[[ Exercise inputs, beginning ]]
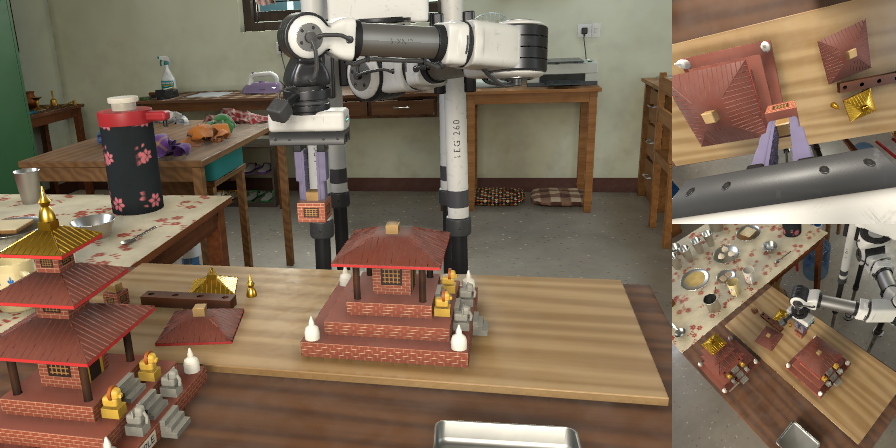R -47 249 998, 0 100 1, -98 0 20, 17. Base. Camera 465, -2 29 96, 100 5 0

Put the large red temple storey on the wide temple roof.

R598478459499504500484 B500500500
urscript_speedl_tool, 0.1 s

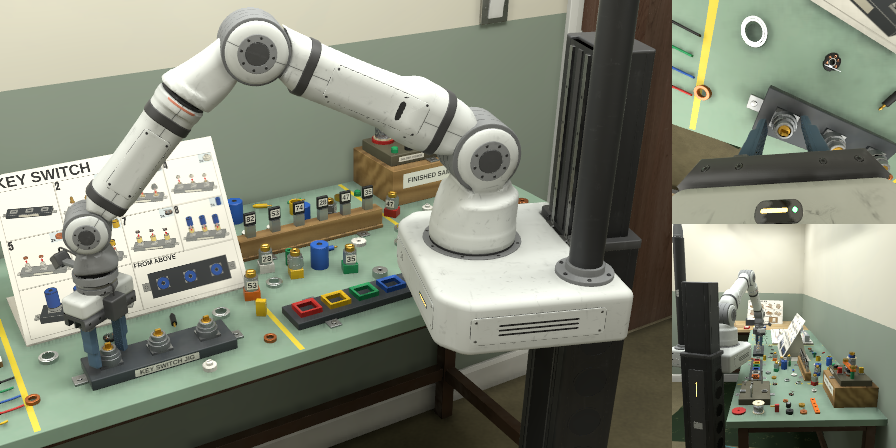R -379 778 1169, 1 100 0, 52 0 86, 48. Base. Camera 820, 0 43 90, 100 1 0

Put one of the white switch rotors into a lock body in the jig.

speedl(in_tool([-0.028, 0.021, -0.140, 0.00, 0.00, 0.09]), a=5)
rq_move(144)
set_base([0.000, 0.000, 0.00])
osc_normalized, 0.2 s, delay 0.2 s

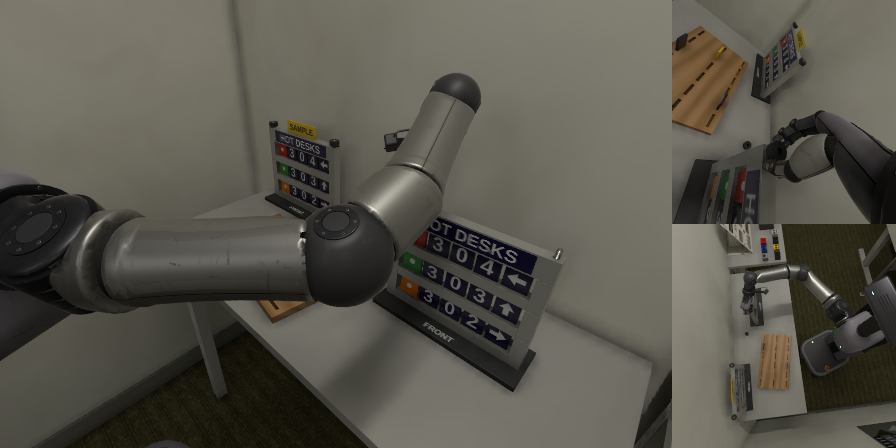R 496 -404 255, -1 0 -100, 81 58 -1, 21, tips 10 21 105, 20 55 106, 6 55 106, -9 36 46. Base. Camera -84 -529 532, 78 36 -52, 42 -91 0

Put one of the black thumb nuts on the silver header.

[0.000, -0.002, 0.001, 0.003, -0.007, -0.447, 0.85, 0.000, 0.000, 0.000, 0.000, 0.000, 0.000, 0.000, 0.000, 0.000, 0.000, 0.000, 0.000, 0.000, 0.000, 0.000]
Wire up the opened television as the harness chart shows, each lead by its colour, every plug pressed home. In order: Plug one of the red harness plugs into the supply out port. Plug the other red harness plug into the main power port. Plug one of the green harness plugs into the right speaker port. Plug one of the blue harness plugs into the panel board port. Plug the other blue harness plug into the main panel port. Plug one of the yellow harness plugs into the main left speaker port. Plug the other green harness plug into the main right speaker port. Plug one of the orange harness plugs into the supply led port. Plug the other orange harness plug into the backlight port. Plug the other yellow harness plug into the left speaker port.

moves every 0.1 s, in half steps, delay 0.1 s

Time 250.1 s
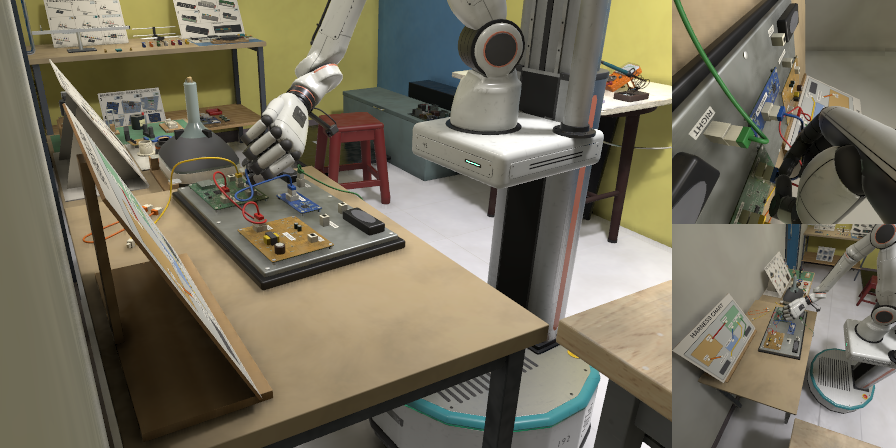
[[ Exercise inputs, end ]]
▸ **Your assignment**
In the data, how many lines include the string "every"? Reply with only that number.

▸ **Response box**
2